Hi again,
try this:
Sub French()
Dim rDcm As Range
Dim rTmp As Range
Dim sTmp As String
Dim pos1 As Long
Dim pos2 As Long
Set rDcm = ActiveDocument.Range
Set rTmp = selection.Range
With rDcm.Find
.Text = "$[0-9]{1,}"
.MatchWildcards = True
While .Execute
rDcm.Select ' only for testing [F8]
pos1 = rDcm.start
rTmp.start = pos1
rTmp.End = ActiveDocument.Range.End
With rTmp.Find
.Text = "[!0-9,.$]"
.MatchWildcards = True
If .Execute Then
rTmp.Select ' only for testing [F8]
pos2 = rTmp.End - 1
rTmp.start = pos1
rTmp.End = pos2
rTmp.Select ' only for testing [F8]
sTmp = rTmp.Text
sTmp = Replace(sTmp, ",", Chr(160))
' non breaking spaces everywhere !
sTmp = Replace(sTmp, ".", ",")
sTmp = Right(sTmp, Len(sTmp) - 1)
sTmp = sTmp & Chr(160) & "$"
rTmp.Text = sTmp
End If
End With
Wend
End With
End Sub
There might be some redundancy in the code.

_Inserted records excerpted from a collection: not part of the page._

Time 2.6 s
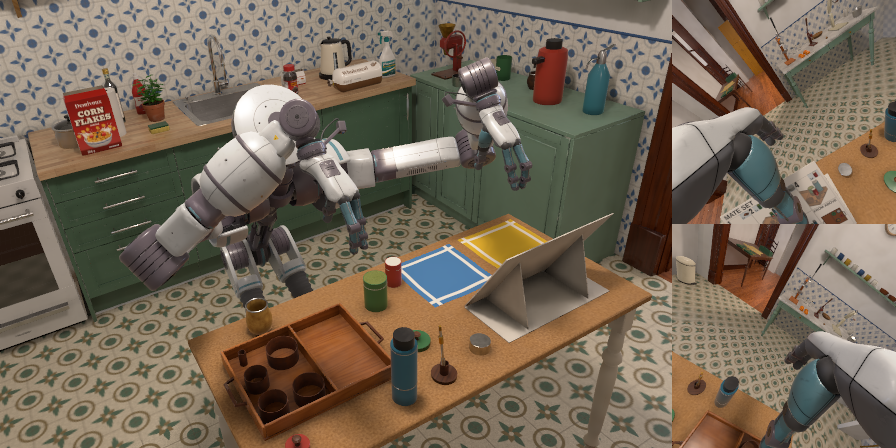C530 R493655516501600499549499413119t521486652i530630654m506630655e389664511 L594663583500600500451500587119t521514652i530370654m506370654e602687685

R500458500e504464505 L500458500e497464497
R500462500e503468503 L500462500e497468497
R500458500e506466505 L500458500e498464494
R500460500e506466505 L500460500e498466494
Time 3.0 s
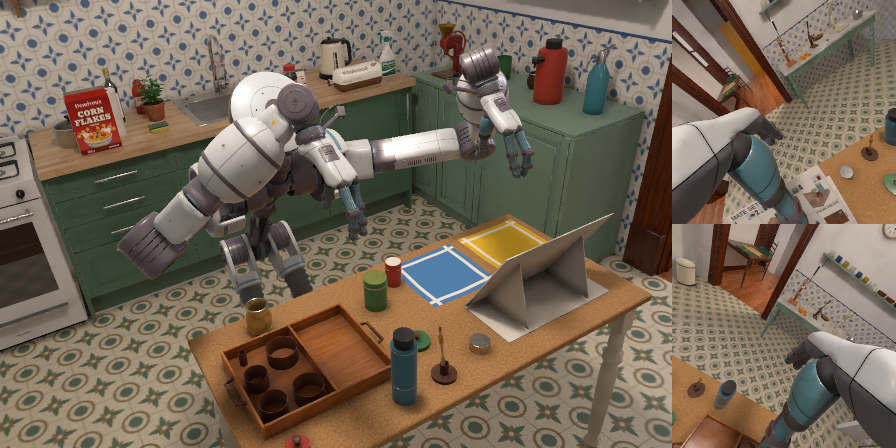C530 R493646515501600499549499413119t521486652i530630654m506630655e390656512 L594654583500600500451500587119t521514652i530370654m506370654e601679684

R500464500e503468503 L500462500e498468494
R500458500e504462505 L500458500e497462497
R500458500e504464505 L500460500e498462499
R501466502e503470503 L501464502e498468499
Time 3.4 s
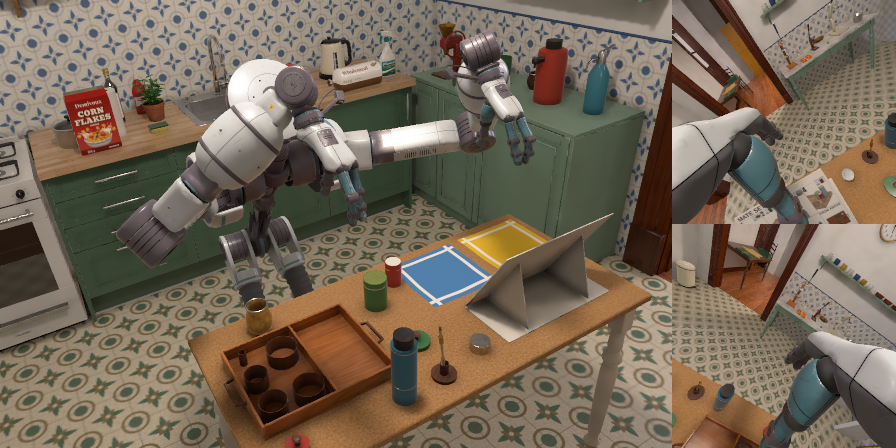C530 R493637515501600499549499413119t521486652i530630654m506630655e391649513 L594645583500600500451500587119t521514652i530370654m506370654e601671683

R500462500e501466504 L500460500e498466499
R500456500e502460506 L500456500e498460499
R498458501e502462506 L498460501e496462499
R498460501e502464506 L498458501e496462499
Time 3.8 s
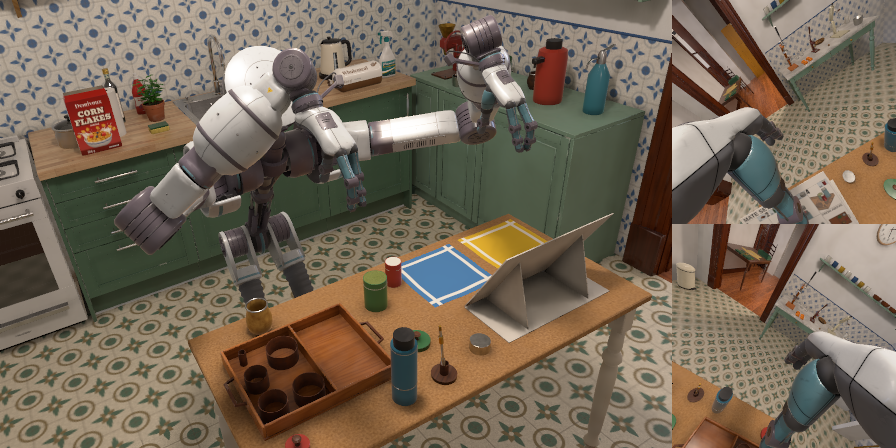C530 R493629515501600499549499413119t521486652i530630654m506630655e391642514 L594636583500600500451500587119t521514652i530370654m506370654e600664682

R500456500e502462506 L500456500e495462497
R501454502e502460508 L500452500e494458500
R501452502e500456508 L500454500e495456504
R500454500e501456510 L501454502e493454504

Just the way it is with the first attempt.
The code searches for a $-sign followed by one or more digits.
It remembers the postition, where where "$[0-9]{1,}" was found.
It then searches for a character not equal to
on of those 0 til 9 , . $
It remembers that position (pos2).
It sets a range from pos1 to pos2 -1.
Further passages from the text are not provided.